- European game cover
- Developer: Compile Heart
- Publishers: JP: Compile Heart; NA: NIS America; EU: NIS Europe; WW: Ghostlight (PC); WW: Eastasiasoft (Switch);
- Director: Kenta Sugano
- Producers: Keiji Inafune Norihisa Kochiwa
- Artist: Kei Nanameda
- Writers: Atsushi Ishizuka Hikaru Sakai Momoko Terajima
- Composer: Tenpei Sato
- Platforms: PlayStation 3, Microsoft Windows, Nintendo Switch
- Release: PlayStation 3JP: March 22, 2012; EU: September 28, 2012; NA: October 16, 2012; Microsoft WindowsWW: October 22, 2015; Nintendo SwitchWW: September 14, 2023;
- Genre: Role-playing
- Mode: Single-player

= Mugen Souls =

2012 video game

Mugen Souls (圧倒的遊戯 ムゲンソウルズ, Attōteki Yūgi Mugen Souruzu) is a Japanese role-playing video game developed by Compile Heart with collaboration from GCREST and published in North America and the PAL regions by NIS America. Certain aspects of the original Western release were edited and some mini-games were disabled.

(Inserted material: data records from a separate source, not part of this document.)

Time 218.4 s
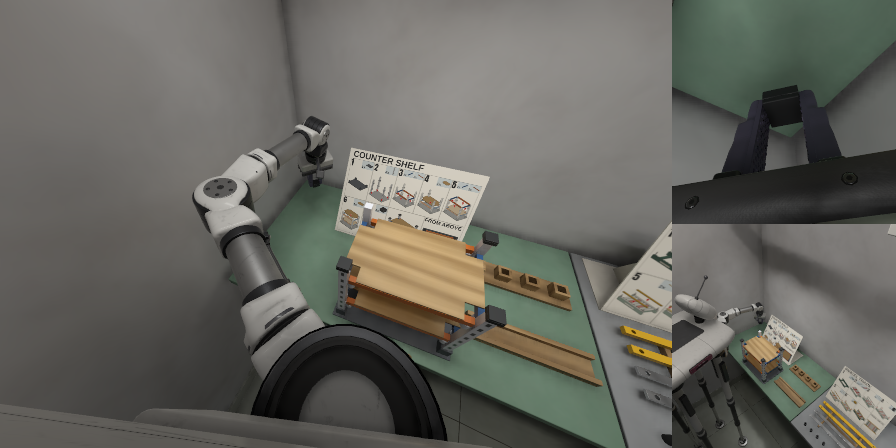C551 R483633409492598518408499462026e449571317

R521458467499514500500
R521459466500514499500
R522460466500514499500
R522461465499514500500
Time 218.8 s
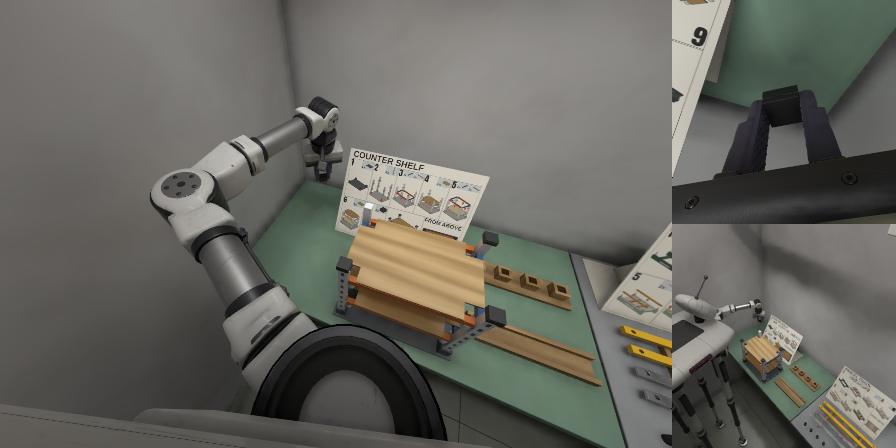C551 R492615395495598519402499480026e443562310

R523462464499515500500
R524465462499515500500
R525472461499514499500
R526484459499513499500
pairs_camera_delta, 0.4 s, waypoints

A Nintendo Switch port, published by Eastasiasoft, was released in April 2023, with all of the content uncensored. A sequel titled Mugen Souls Z was released on April 25, 2013.

==Plot==
The main protagonist of Mugen Souls, Chou-Chou, plans to conquer the universe by subjugating the seven worlds it comprises, as she thinks the planets look pretty. Traveling from world to world with her trusty companion Altis, and loyal peon Ryuto, Chou-Chou aims to turn the heroes and demon lords of each world into her 'peons' (servants), saving the world from conflict in the process.

==Gameplay==
Gameplay revolves around exploration and turn-based, open-field combat (same as Hyperdimension Neptunia mk2 gameplay), and the game also includes mini games and customization.

==Release==
The Nintendo Switch port was released by Eastasiasoft on April 27, 2023.

==Reception==

The game was met with mixed reviews. The PlayStation 3 version received "mixed or average" reviews according to review aggregator Metacritic.

Aggregate score
| Aggregator | Score |
|---|---|
| Metacritic | PS3: 55/100 |

Review scores
| Publication | Score |
|---|---|
| Famitsu | 31/40 |
| Game Informer | 5.0/10 |
| IGN | 3.9/10 |

==Sequel==
Mugen Souls Z is the sequel to Mugen Souls, released in Japan on 25 April 2013, North America on 20 May 2014 and Europe on 23 May 2014 for the PlayStation 3. The protagonist is Syrma, a goddess aiming to stop an awkward ancient threat. Gameplay aspects include level caps of 9,999, large mecha, and billion-point damage. A Nintendo Switch port was released in September 2023 release.